Brooklyn-based artist Mia Pearlman gives candid advice on a wide range of topics, from the concretes of corporate project design to the abstracts of maintaining a longterm career trajectory. Pearlman also discusses working in Europe, professional success and motherhood, and much more.
“Ultimately, what all artists have to confront is, your life as an artist is completely different from your career. The career is about ego, the career is about making money, the career is about having opportunities to to show your work. And those are all important things, but it has nothing to do with the quality of your work. And you can’t let your success or lack of success in your career affect the way you feel about your work, because the one thing really has nothing to do with the other. When I go to the studio I don’t think about my career, I think about my work. And I think when people let those two things get conflated, that’s when they start having real problems.”

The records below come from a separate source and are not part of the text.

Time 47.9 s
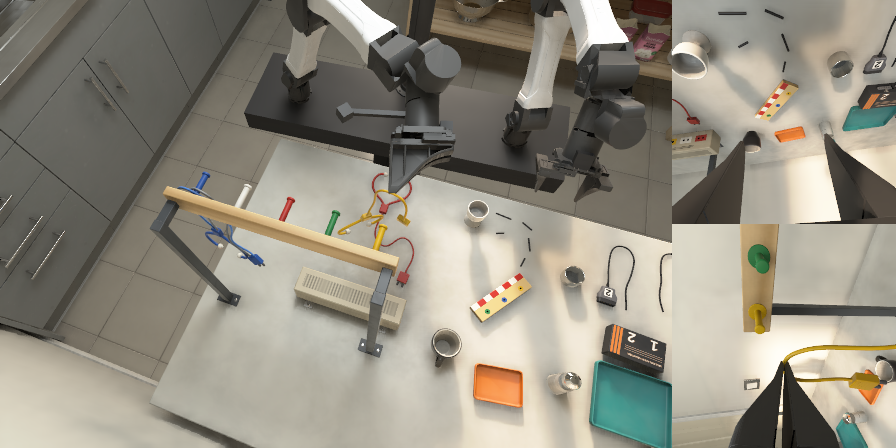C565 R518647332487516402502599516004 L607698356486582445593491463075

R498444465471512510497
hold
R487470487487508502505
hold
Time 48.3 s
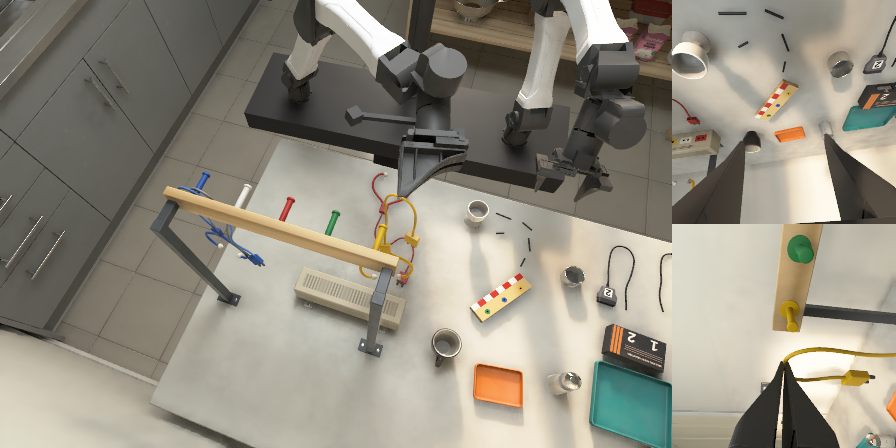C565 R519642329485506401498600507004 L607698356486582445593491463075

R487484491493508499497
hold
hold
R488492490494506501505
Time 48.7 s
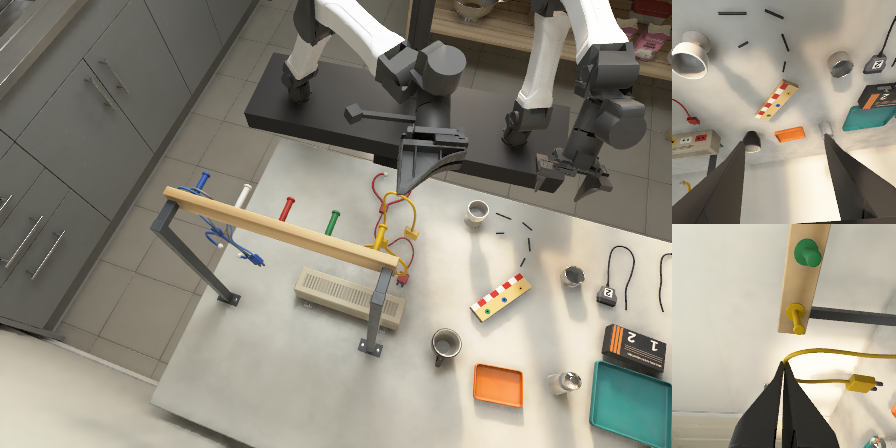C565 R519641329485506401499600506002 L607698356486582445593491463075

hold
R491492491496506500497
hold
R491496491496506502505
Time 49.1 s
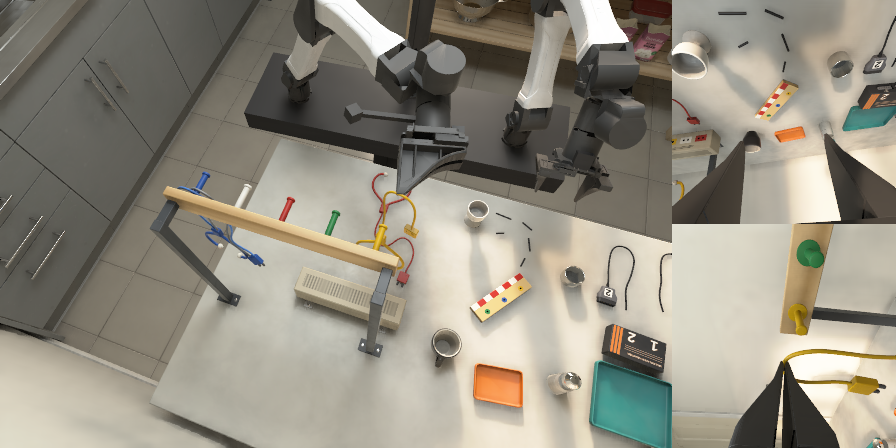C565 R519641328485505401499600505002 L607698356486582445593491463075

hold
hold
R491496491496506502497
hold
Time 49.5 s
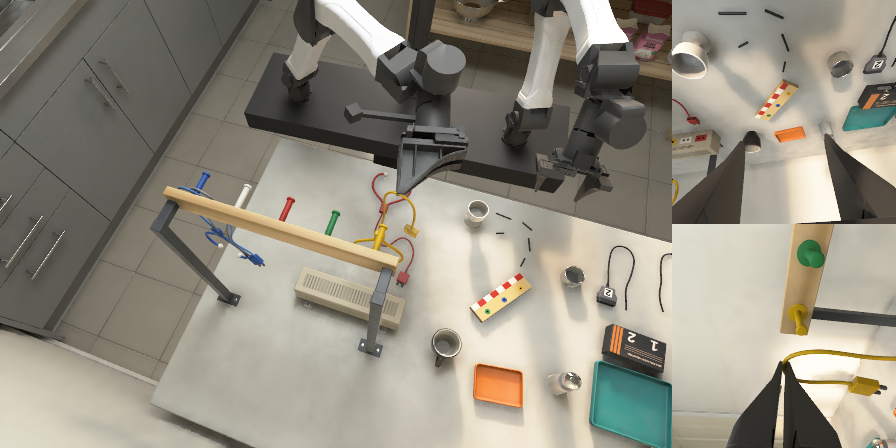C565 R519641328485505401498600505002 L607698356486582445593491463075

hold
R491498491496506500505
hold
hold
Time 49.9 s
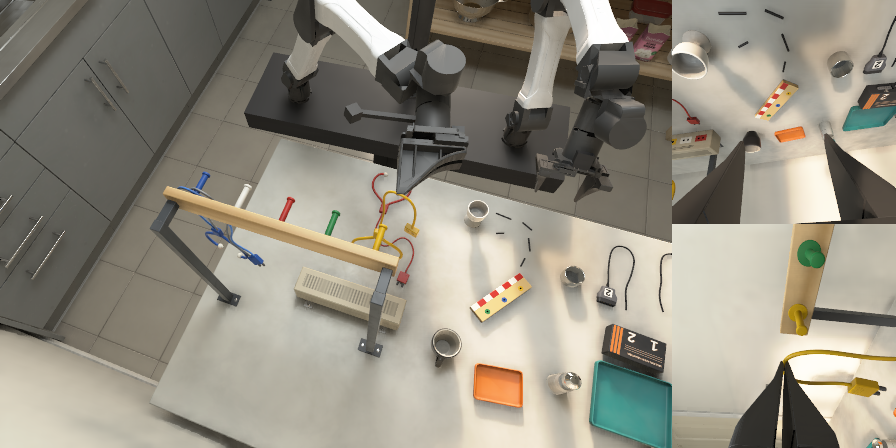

Mia Pearlman was born, raised, and lives in New York City. She attended The High School of Music & Art before going to Cornell University for her BFA. Her work has been shown at such institutions and galleries as the Museum of Arts and Design (New York), Morgan Lehman Gallery (New York), the Montgomery Museum of Fine Arts (Alabama), Plaatsmaken (Arnhem, Netherlands), the Center for Recent Drawing (London, England), and the Manchester Art Gallery (England). Pearlman’s substantial press includes coverage in The New York Times, New York Magazine, The Boston Globe, Elle Décor Italia, Grafik, Machina, Computer Arts, and PBS Thirteen’s SundayArts and NY1. She has been the recipient of an Artist Grant from the New York Foundation for the Arts (2011), the Robert Clark Visual Arts Space Award (2011), a Pollock-Krasner Foundation Grant (2008), a Foundation for Contemporary Arts Emergency Grant (2008), and an Established Artist Fellowship from UrbanGlass (2009).